The robots haven’t just landed in the workplace—they’re expanding skills, moving up the corporate ladder, showing awesome productivity and retention rates, and increasingly shoving aside their human counterparts. One multi-tasker bot, from Momentum Machines, can make (and flip) a gourmet hamburger in 10 seconds and could soon replace an entire McDonalds crew. A manufacturing device from Universal Robots doesn’t just solder, paint, screw, glue, and grasp—it builds new parts for itself on the fly when they wear out or bust. And just this week, Google won a patent to start building worker robots with personalities.
Rise of the Robots
As intelligent machines begin their march on labor and become more sophisticated and specialized than first-generation cousins like Roomba or Siri, they have an outspoken champion in their corner: author and entrepreneur Martin Ford. In his new book, Rise of the Robots , he argues that AI and robotics will soon overhaul our economy.
There’s some logic to the thesis, of course, and other economists such as Andrew (The Second Machine Age) McAfee have sided generally with Ford’s outlook. Oxford University researchers have estimated that 47 percent of U.S. jobs could be automated within the next two decades. And if even half that number is closer to the mark, workers are in for a rude awakening.
In Ford’s vision, a full-on worker revolt is on the horizon, followed by a radically new economic state whereby humans will live more productive and entrepreneurial lives, subsisting on guaranteed incomes generated by our amazing machines. (Don’t laugh — even some conservative influencers believe this may be the ultimate means of solving the wealth-inequality dilemma.)
Sound a little nuts? We thought so—we’re human, after all—so we invited Ford to defend his turf.
Critics say your vision of a jobless future isn’t founded in good research or logic. What makes you so convinced this phenomenon is real?
I see the advances happening in technology and it’s becoming evident that computers, machines, robots, and algorithms are going to be able to do most of the routine, repetitive types of jobs. That’s the essence of what machine learning is all about. What types of jobs are on some level fundamentally predictable? A lot of different skill levels fall into that category. It’s not just about lower-skilled jobs either. People with college degrees, even professional degrees, people like lawyers are doing things that ultimately are predictable.

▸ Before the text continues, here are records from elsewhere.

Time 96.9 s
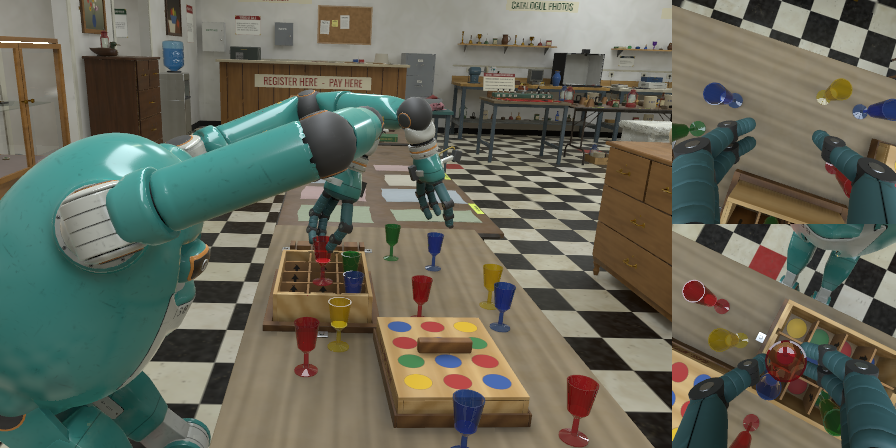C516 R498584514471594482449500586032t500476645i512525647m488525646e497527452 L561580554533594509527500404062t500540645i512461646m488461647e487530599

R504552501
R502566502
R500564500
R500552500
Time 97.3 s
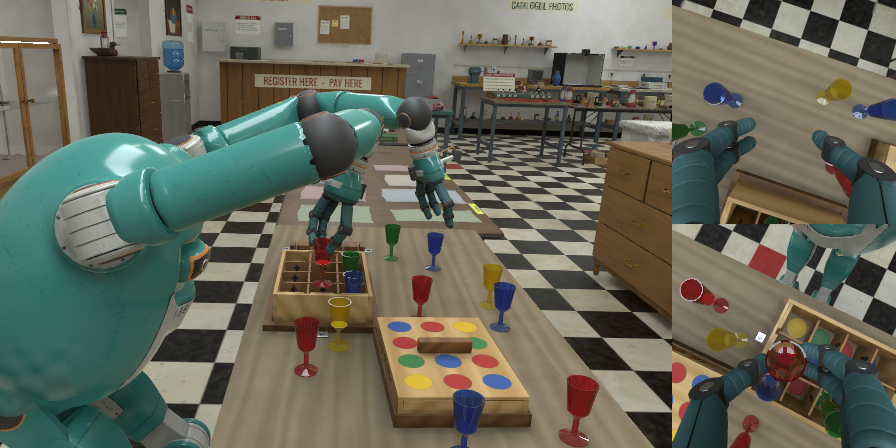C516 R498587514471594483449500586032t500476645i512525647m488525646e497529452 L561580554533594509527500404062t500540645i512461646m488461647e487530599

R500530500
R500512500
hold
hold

A lot of those jobs are going to be susceptible over time.
Right now there’s still a lot of debate over it. There are economists who think it’s totally wrong, that problems really stem from things like globalization or the fact that we’ve wiped out unions or haven’t raised the minimum wage. Those are all important, but I tend to believe that technology is a bigger issue, especially as we look to the future.

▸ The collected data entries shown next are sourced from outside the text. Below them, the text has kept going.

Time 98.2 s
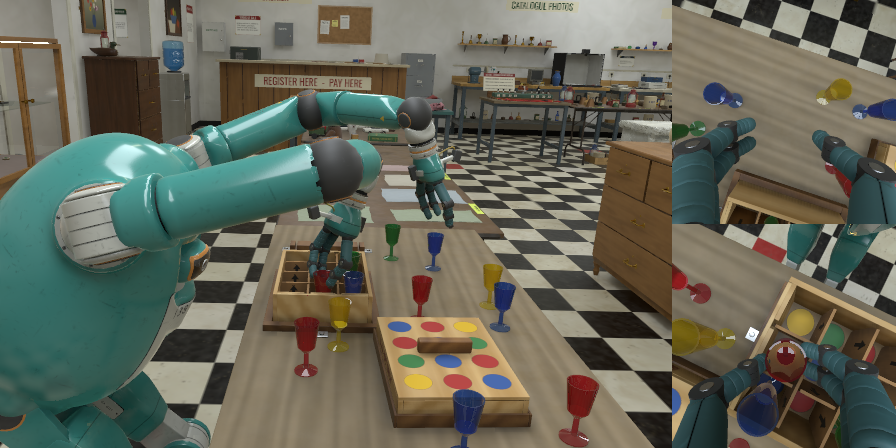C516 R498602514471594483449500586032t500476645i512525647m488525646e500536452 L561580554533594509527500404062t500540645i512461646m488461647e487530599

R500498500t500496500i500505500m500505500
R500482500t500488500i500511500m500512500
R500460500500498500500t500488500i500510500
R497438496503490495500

Eventually I think we’ll get to the point where there’s less debate about whether this is really happening or not. There will be more widespread agreement that it really is a problem and at that point we’ll have to figure out what to do about it.
Aren’t you relying on some pretty radical and unlikely assumptions?
People who are very skeptical tend to look at the historical record. It’s true that the economy has always adapted over time. It has created new kinds of jobs. The classic example of that is agriculture. In the 1800s, 80 percent of the U.S. labor force worked on farms. Today it’s 2 percent. Obviously mechanization didn’t destroy the economy; it made it better off. Food is now really cheap compared to what it was relative to income, and as a result people have money to spend on other things and they’ve transitioned to jobs in other areas. Skeptics say that will happen again.
The agricultural revolution was about specialized technology that couldn’t be implemented in other industries. You couldn’t take the farm machinery and have it go flip hamburgers. Information technology is totally different. It’s a broad-based general purpose technology. There isn’t a new place for all these workers to move.
You can imagine lots of new industries—nanotechnology and synthetic biology—but they won’t employ many people. They’ll use lots of technology, rely on big computing centers, and be heavily automated.
So in the all-automated economy, what will ambitious 20-somethings choose to do with their lives and careers?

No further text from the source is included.